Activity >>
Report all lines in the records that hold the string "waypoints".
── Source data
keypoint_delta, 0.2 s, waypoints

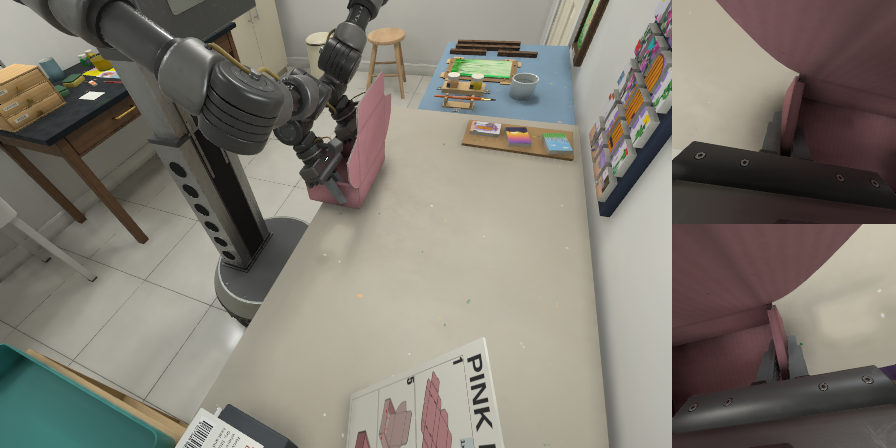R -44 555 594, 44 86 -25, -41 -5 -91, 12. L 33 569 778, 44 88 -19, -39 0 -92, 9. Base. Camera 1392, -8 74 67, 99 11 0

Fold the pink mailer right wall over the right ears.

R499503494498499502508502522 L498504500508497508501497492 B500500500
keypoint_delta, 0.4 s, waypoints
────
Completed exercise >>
keypoint_delta, 0.2 s, waypoints
keypoint_delta, 0.4 s, waypoints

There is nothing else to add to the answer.